Data from the last day explored, July 3rd, 2020, were kept for a subsequent evaluation using a spatial regression approach by means of GWR. So the following set of relevant explanatory variables was considered for predicting reported cases: number of grocery stores, number of pharmacies, number of bakeries, the average income of residents and the total number of residents aged 0 to 9 years old. Results indicated a R² of 0.960 considering 54 neighbours for every neighbourhood based on inverse distance, which represents an improvement on the essential services-only analysis conducted for separate databases. The statistical significance of this analysis was validated by a Moran's I test applied to GWR residuals, since an index of -0.028 (p = 0.63) implied they were randomly distributed.
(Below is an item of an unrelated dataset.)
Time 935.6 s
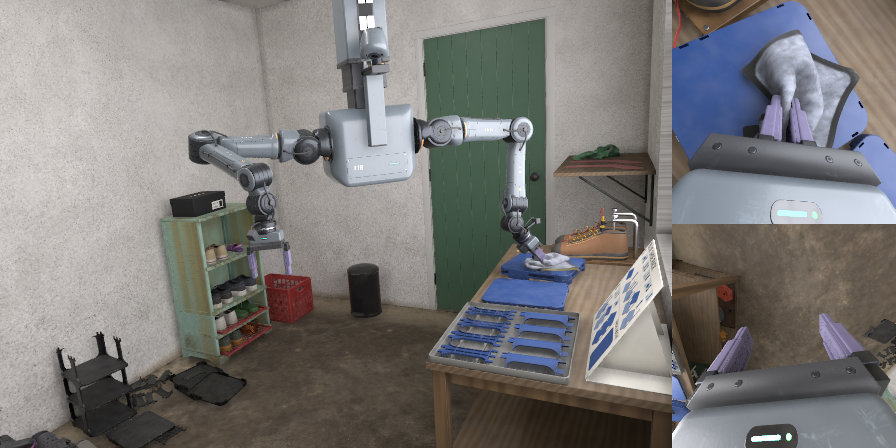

As noted for the analysis of separate databases, an improvement occurred from OLS to GWR results since adjusted R² increased from 0.926 to 0.944, and also AICc statistics reduced from 881.42 to 873.78. GWR concerns a local prediction to elucidate spatial variations all over the region of interest 28, so the distribution of local R² in each Recife neighbourhood is illustrated in Fig. 6. SWith a view to initiating a more in-depth exploration of areas where Covid-19 infections are concentrated, hotspots for cases identified on July 3rd, 2020 were highlighted. Values were found remarkably high since the minimum one explains 82,8% of reported cases, mainly where hotspots were detected.
Again a further exploration was made of the July 3rd, 2020 data, but now seeking to clarify how every relevant contribution of a determinant to spatial regression modelling could influence a prediction of the number of cases. Figure 7 classifies their coefficients on regression local equations into five categories. When the previously mentioned hotspots are analysed, it is noted that the Southern ones were impacted most by the presence of bakeries and their residents' average income. The Western cluster is best described by local pharmacies and grocery stores. The strongest influence on the incidence of disease in the Northern hotspot came from bakeries, pharmacies and people aged from 0 to 9.